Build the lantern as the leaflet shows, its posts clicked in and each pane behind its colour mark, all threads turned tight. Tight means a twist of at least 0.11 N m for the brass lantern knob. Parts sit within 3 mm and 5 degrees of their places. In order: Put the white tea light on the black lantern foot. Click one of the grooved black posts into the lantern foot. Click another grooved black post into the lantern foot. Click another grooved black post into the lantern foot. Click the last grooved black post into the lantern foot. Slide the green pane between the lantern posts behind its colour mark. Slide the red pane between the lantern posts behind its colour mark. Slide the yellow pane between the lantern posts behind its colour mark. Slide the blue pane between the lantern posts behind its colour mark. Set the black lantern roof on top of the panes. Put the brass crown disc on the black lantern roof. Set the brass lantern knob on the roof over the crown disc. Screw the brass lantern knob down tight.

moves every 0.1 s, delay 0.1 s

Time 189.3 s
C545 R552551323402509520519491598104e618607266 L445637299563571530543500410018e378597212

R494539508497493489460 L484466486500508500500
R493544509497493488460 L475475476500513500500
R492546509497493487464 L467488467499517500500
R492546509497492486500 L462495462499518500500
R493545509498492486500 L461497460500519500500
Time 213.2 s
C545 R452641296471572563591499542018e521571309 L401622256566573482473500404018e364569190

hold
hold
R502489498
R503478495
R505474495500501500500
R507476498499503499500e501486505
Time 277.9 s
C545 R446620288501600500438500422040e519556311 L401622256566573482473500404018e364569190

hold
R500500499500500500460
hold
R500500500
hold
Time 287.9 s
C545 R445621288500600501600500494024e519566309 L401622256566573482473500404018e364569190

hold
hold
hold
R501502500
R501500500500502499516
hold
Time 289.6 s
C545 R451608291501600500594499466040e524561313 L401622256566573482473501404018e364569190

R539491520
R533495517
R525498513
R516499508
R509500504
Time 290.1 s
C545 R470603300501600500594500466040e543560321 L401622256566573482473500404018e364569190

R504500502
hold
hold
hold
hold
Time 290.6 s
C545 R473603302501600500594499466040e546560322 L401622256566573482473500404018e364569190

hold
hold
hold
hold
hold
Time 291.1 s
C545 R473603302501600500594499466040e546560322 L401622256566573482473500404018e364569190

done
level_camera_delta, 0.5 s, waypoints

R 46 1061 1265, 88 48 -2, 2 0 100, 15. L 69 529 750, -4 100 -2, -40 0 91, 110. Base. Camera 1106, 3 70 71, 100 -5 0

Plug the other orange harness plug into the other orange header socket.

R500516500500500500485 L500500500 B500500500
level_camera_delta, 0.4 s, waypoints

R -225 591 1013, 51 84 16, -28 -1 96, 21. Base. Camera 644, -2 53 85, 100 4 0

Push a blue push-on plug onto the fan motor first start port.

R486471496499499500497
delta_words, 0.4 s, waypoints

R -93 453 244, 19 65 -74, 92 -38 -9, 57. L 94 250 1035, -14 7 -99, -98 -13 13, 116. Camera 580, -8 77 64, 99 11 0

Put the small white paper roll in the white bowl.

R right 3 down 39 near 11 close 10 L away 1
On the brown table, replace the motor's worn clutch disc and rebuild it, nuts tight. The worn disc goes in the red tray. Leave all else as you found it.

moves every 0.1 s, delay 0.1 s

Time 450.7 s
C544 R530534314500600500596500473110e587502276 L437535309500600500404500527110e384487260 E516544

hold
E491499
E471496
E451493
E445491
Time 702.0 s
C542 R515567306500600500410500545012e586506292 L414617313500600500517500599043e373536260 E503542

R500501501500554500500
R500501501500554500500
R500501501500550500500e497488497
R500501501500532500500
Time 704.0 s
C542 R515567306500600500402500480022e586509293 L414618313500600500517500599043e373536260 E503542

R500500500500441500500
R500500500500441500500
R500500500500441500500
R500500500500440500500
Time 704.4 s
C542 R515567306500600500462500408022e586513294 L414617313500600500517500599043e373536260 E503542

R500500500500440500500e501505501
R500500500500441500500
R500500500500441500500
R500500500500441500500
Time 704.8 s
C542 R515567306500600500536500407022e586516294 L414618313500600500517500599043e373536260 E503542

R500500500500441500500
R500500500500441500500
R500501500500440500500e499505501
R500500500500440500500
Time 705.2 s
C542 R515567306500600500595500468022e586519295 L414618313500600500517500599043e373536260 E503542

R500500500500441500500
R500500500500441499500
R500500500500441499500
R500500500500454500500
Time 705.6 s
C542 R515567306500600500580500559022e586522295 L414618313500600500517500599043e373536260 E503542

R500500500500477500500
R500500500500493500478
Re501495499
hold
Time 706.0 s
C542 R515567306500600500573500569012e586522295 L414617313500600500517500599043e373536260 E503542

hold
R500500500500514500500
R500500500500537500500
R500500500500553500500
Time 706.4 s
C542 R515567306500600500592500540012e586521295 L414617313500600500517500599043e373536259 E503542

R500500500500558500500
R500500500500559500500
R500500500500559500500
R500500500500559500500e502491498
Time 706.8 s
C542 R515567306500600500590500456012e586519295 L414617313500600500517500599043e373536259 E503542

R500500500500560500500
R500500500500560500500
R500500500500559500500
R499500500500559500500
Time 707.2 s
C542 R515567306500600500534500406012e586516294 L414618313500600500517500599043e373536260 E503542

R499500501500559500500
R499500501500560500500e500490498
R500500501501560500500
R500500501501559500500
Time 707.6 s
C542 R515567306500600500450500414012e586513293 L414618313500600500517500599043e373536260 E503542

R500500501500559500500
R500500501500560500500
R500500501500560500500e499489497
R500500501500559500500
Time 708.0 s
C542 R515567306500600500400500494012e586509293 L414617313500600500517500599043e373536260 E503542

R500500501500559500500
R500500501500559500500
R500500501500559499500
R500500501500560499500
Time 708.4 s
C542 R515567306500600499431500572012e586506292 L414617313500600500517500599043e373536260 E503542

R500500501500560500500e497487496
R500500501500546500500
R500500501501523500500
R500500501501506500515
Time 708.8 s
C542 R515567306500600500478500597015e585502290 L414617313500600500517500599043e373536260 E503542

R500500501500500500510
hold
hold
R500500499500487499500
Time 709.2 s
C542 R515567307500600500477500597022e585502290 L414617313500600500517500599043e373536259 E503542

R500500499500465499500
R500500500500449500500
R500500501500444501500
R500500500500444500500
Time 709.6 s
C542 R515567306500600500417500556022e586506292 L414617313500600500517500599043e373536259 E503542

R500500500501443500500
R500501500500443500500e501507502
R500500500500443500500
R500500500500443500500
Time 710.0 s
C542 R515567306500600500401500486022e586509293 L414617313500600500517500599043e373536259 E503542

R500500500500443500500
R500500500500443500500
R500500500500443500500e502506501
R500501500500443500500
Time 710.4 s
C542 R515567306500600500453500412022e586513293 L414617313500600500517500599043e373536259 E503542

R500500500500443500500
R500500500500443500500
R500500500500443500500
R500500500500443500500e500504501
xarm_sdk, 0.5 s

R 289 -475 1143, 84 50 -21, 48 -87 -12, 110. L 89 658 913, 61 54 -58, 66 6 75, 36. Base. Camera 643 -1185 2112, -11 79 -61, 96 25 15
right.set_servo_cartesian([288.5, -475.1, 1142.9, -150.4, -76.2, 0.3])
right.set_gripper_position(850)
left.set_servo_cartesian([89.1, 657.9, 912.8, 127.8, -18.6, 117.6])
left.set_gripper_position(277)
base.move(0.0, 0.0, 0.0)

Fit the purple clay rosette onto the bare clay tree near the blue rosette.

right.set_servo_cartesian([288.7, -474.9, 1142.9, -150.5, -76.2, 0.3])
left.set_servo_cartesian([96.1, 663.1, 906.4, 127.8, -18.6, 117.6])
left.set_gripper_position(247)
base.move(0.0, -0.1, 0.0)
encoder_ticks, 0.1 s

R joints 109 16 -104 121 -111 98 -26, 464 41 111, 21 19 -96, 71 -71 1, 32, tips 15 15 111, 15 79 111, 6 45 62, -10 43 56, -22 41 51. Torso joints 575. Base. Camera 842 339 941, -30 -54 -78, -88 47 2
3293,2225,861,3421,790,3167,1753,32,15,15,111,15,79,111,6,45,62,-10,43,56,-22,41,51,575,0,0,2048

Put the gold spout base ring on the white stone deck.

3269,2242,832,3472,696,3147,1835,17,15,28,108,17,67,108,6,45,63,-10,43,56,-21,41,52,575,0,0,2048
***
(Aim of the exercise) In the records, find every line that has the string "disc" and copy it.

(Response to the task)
Build the lantern as the leaflet shows, its posts clicked in and each pane behind its colour mark, all threads turned tight. Tight means a twist of at least 0.11 N m for the brass lantern knob. Parts sit within 3 mm and 5 degrees of their places. In order: Put the white tea light on the black lantern foot. Click one of the grooved black posts into the lantern foot. Click another grooved black post into the lantern foot. Click another grooved black post into the lantern foot. Click the last grooved black post into the lantern foot. Slide the green pane between the lantern posts behind its colour mark. Slide the red pane between the lantern posts behind its colour mark. Slide the yellow pane between the lantern posts behind its colour mark. Slide the blue pane between the lantern posts behind its colour mark. Set the black lantern roof on top of the panes. Put the brass crown disc on the black lantern roof. Set the brass lantern knob on the roof over the crown disc. Screw the brass lantern knob down tight.
On the brown table, replace the motor's worn clutch disc and rebuild it, nuts tight. The worn disc goes in the red tray. Leave all else as you found it.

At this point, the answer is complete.